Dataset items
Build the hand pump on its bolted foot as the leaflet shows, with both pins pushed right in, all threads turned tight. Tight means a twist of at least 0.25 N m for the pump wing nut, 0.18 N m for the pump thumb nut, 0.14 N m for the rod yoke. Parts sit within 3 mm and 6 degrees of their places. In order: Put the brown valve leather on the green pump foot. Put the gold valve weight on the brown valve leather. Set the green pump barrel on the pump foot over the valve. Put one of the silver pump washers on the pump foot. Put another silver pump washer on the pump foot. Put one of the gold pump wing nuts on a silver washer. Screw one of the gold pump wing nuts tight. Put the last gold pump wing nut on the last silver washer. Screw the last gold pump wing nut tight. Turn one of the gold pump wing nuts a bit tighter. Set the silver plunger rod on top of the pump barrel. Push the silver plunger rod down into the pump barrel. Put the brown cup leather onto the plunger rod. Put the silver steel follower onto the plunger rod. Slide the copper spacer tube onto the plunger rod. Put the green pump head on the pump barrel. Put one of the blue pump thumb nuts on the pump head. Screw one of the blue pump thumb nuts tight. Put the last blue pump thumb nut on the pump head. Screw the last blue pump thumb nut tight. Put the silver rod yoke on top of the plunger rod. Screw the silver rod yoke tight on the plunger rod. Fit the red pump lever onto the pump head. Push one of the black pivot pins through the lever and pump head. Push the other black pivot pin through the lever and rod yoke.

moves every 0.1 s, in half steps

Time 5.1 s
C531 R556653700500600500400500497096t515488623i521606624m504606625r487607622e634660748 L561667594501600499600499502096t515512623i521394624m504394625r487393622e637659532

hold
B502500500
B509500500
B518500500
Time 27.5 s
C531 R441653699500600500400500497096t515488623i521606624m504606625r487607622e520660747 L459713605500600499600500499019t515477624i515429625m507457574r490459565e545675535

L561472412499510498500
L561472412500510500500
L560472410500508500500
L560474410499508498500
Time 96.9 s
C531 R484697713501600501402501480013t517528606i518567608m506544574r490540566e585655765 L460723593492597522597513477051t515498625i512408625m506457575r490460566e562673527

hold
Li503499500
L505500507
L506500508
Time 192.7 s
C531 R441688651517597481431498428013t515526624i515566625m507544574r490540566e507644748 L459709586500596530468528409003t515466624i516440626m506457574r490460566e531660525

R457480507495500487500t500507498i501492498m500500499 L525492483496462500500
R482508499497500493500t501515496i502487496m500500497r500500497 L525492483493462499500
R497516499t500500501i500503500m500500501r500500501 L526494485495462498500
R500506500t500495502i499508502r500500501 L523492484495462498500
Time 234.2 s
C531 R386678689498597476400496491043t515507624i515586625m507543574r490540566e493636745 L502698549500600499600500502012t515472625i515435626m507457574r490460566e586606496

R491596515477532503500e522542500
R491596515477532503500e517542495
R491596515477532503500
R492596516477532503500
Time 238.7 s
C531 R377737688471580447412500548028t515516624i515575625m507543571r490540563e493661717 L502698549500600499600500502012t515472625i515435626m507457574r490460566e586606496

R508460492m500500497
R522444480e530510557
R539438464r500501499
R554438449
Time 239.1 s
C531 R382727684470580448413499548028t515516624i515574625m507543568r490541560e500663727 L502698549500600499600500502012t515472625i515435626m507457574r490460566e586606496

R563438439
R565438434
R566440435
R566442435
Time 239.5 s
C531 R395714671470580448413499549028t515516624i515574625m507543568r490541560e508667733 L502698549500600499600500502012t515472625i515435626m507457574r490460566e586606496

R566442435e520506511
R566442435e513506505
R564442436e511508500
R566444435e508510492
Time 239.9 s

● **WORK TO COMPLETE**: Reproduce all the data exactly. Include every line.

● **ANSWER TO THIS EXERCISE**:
Build the hand pump on its bolted foot as the leaflet shows, with both pins pushed right in, all threads turned tight. Tight means a twist of at least 0.25 N m for the pump wing nut, 0.18 N m for the pump thumb nut, 0.14 N m for the rod yoke. Parts sit within 3 mm and 6 degrees of their places. In order: Put the brown valve leather on the green pump foot. Put the gold valve weight on the brown valve leather. Set the green pump barrel on the pump foot over the valve. Put one of the silver pump washers on the pump foot. Put another silver pump washer on the pump foot. Put one of the gold pump wing nuts on a silver washer. Screw one of the gold pump wing nuts tight. Put the last gold pump wing nut on the last silver washer. Screw the last gold pump wing nut tight. Turn one of the gold pump wing nuts a bit tighter. Set the silver plunger rod on top of the pump barrel. Push the silver plunger rod down into the pump barrel. Put the brown cup leather onto the plunger rod. Put the silver steel follower onto the plunger rod. Slide the copper spacer tube onto the plunger rod. Put the green pump head on the pump barrel. Put one of the blue pump thumb nuts on the pump head. Screw one of the blue pump thumb nuts tight. Put the last blue pump thumb nut on the pump head. Screw the last blue pump thumb nut tight. Put the silver rod yoke on top of the plunger rod. Screw the silver rod yoke tight on the plunger rod. Fit the red pump lever onto the pump head. Push one of the black pivot pins through the lever and pump head. Push the other black pivot pin through the lever and rod yoke.

moves every 0.1 s, in half steps

Time 5.1 s
C531 R556653700500600500400500497096t515488623i521606624m504606625r487607622e634660748 L561667594501600499600499502096t515512623i521394624m504394625r487393622e637659532

hold
B502500500
B509500500
B518500500
Time 27.5 s
C531 R441653699500600500400500497096t515488623i521606624m504606625r487607622e520660747 L459713605500600499600500499019t515477624i515429625m507457574r490459565e545675535

L561472412499510498500
L561472412500510500500
L560472410500508500500
L560474410499508498500
Time 96.9 s
C531 R484697713501600501402501480013t517528606i518567608m506544574r490540566e585655765 L460723593492597522597513477051t515498625i512408625m506457575r490460566e562673527

hold
Li503499500
L505500507
L506500508
Time 192.7 s
C531 R441688651517597481431498428013t515526624i515566625m507544574r490540566e507644748 L459709586500596530468528409003t515466624i516440626m506457574r490460566e531660525

R457480507495500487500t500507498i501492498m500500499 L525492483496462500500
R482508499497500493500t501515496i502487496m500500497r500500497 L525492483493462499500
R497516499t500500501i500503500m500500501r500500501 L526494485495462498500
R500506500t500495502i499508502r500500501 L523492484495462498500
Time 234.2 s
C531 R386678689498597476400496491043t515507624i515586625m507543574r490540566e493636745 L502698549500600499600500502012t515472625i515435626m507457574r490460566e586606496

R491596515477532503500e522542500
R491596515477532503500e517542495
R491596515477532503500
R492596516477532503500
Time 238.7 s
C531 R377737688471580447412500548028t515516624i515575625m507543571r490540563e493661717 L502698549500600499600500502012t515472625i515435626m507457574r490460566e586606496

R508460492m500500497
R522444480e530510557
R539438464r500501499
R554438449
Time 239.1 s
C531 R382727684470580448413499548028t515516624i515574625m507543568r490541560e500663727 L502698549500600499600500502012t515472625i515435626m507457574r490460566e586606496

R563438439
R565438434
R566440435
R566442435
Time 239.5 s
C531 R395714671470580448413499549028t515516624i515574625m507543568r490541560e508667733 L502698549500600499600500502012t515472625i515435626m507457574r490460566e586606496

R566442435e520506511
R566442435e513506505
R564442436e511508500
R566444435e508510492
Time 239.9 s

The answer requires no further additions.